Corporation Island is a small island on the River Thames in London. The island is between Richmond Bridge and Richmond Railway Bridge, where it forms part of the celebrated view from the Richmond waterfront. Its name seems to derive from its owners, the Corporation of Richmond, now the London Borough of Richmond upon Thames. It is uninhabited and heavily wooded, and was formerly known as Richmond Ait.

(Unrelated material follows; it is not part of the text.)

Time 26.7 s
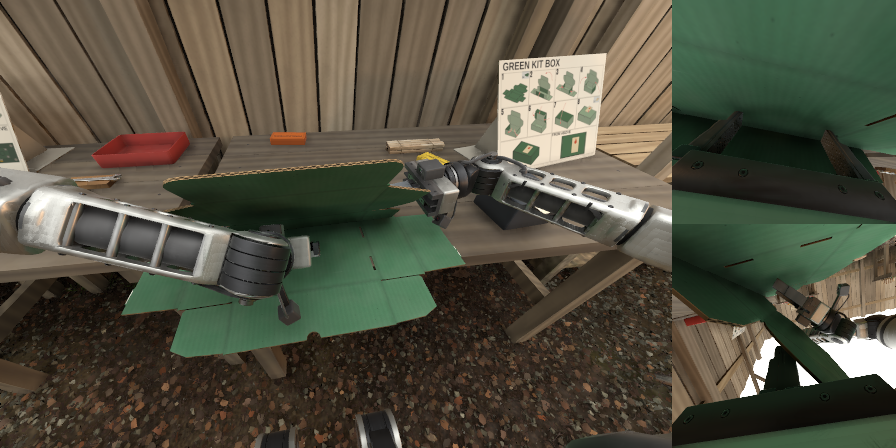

The unpopulated Corporation Island is densely wooded with white willow, crack willow and weeping willow as well as hybrid black poplar. These were planted in the 1960s after Richmond Borough Council felled the London plane trees that had grown there. The island may have changed its shape due to alterations in the tidal flows in the Thames following the construction of the New London Bridge in 1829, followed by that of the Richmond half-tide lock.

Corporation Island is home to a heronry, a nesting colony of grey heron, which had 12 active nests in 2016. Just downstream from Corporation Island are the last islands on the Surrey stretch of the Thames, the Flowerpot Islands, which are two nearly circular islands covered in willows that were a single island until they were divided into two on the orders of the Duke of Queensbury in 1796. Subsequently, tidal erosion has reduced them to the two tiny islets, or eyots, currently visible.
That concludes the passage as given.